Question

In Young's experiment the monochromatic light is used to illuminate two slits A and B as shown in figure. Interference fringes are observed on a screen placed in front of the slits. Now a thin glass plate is placed normally in the path of the beam coming from the slit A, then.

A. there will be no change in fringe width.
B. fringe width will decrease
C. fringe width will increase
D. fringes will disappear

Answer 1

Hint: In order to solve this question, we will first draw the diagram by tracing the path of two light waves interfering due to slits at A and B at some point on screen and then calculate the total path difference of these two light rays and using general condition for bright fringe we will calculate fringe width.

Formula used:
If \[\Delta x\] is the net path difference and $n,\lambda $ is the number of bright fringe, wavelength of light used the, for bright fringe we have,
$\Delta x = n\lambda $
Fringe width is calculated by using
$\beta = {y_{n + 1}} - {y_n}$
where $y$ represents the distance of ${n^{th}}$ bright fringe from the center and $\beta $ denotes the fringe width.
Fringe width for Young’s double slit experiment is,
$\beta = \dfrac{{D\lambda }}{d}$

Complete step by step answer:
Let us first draw the diagram where slits are represented by ${S_1},{S_2}$ are at a distance of d and a screen is placed at a distance of D and two light waves passes through slits ${S_1},{S_2}$ and thin glass plate is placed in the path of wave going through ${S_1}$ Let, at point P the bright fringe is obtained.

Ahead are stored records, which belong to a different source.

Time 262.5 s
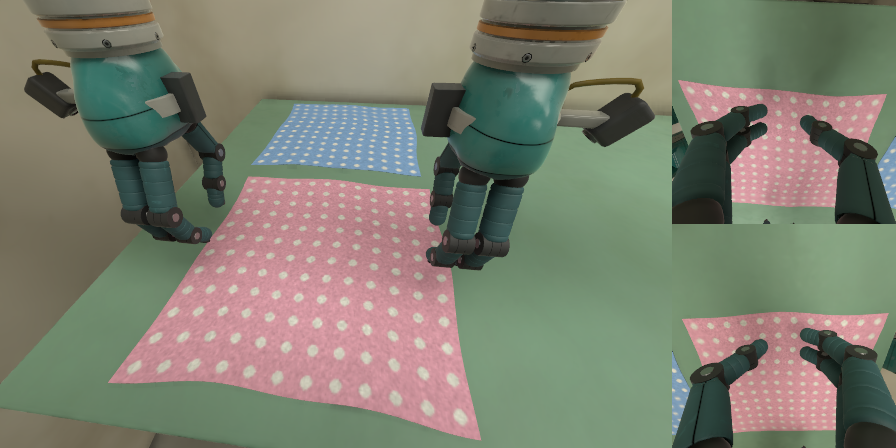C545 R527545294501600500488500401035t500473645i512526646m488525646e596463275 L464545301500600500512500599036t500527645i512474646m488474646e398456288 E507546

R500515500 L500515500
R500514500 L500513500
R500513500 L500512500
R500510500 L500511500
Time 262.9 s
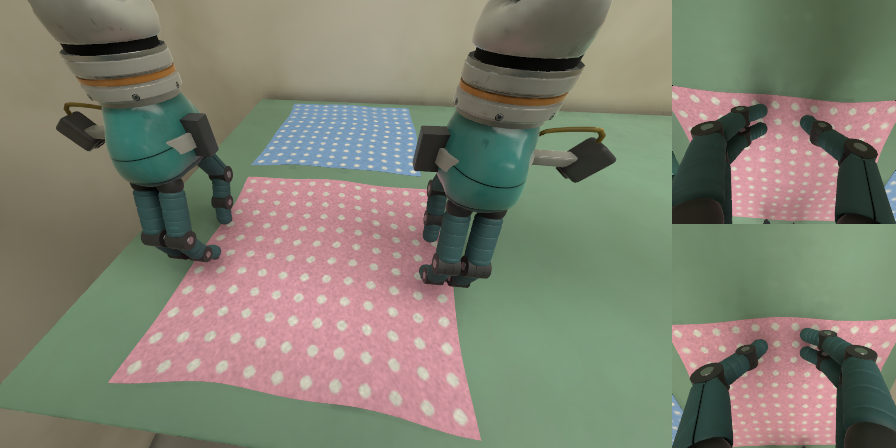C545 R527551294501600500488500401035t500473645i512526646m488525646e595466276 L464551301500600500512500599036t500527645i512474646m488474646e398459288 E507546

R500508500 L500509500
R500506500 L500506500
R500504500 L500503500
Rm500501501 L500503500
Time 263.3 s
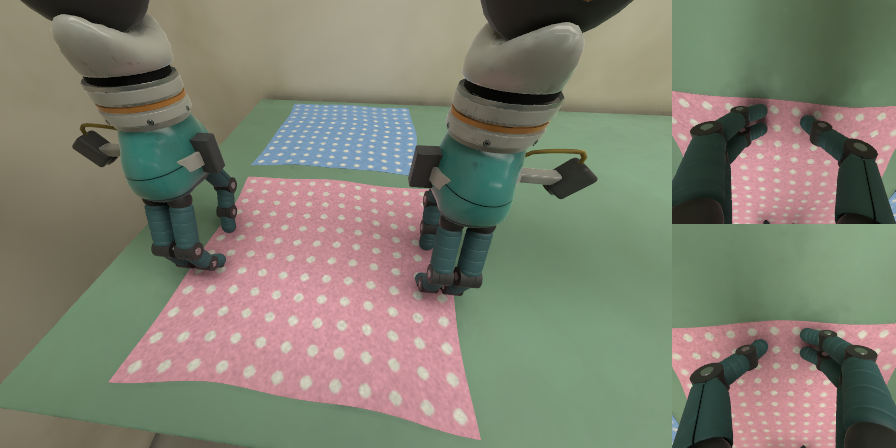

So, if there were no glass plate then from young’s double slit experiment we know that the path difference is written as $\Delta x = {S_2}P - {S_1}P$ and for bright fringe forming at point P, it has a value of $\Delta x = {S_2}P - {S_1}P = \dfrac{{yd}}{D} \to (i)$

Now, when thing glass plate is placed then there will be extra path difference due to this glass plate along the path ${S_1}P$ and it will be equal to $\Delta {x_{plate}} = (\mu - 1)t$ so, new complete path difference can be written as $\Delta x' = {S_2}P - {S_1}P - \Delta {x_{plate}}$ and from equation (i) we get,
$\Delta x' = \dfrac{{yd}}{D} - (\mu - 1)t$
Now, for ${n^{th}}$ bright fringe formed at point P we have,
$\Delta x' = n\lambda $ on putting the values we get,
$\Rightarrow \dfrac{{{y_n}d}}{D} - (\mu - 1)t = n\lambda $
$\Rightarrow {y_n} = \dfrac{D}{d}[(\mu - 1)t + n\lambda ]$

Now, let us find the value of y for $n + 1$ so we have,
${y_{n + 1}} = \dfrac{D}{d}[(\mu - 1)t + (n + 1)\lambda ]$
For fringe width we have,
$\beta = {y_{n + 1}} - {y_n}$
On putting the values we get,
$\Rightarrow \beta = \dfrac{D}{d}[(\mu - 1)t + (n + 1)\lambda ] - [\dfrac{D}{d}[(\mu - 1)t + n\lambda ]]$
on solving we get,
$\beta = \dfrac{{D\lambda }}{d}$ and we also know that, in young’s double slit experiment the fringe width have a value of $\beta = \dfrac{{D\lambda }}{d}$ so, even after placing the glass plate the width of fringes don’t increase neither decrease.

Hence, the correct option is A.

Note: It should be remembered that, when a glass plate is placed on the path of wave the fringe width remain same but the position of bright fringes gets shifted in the direction where glass plate was placed and the amount to which position of fringes gets shifted is $\dfrac{D}{d}(\mu - 1)t$ and each fringes gets shifted to this amount which is the main reason of unchanged fringe width.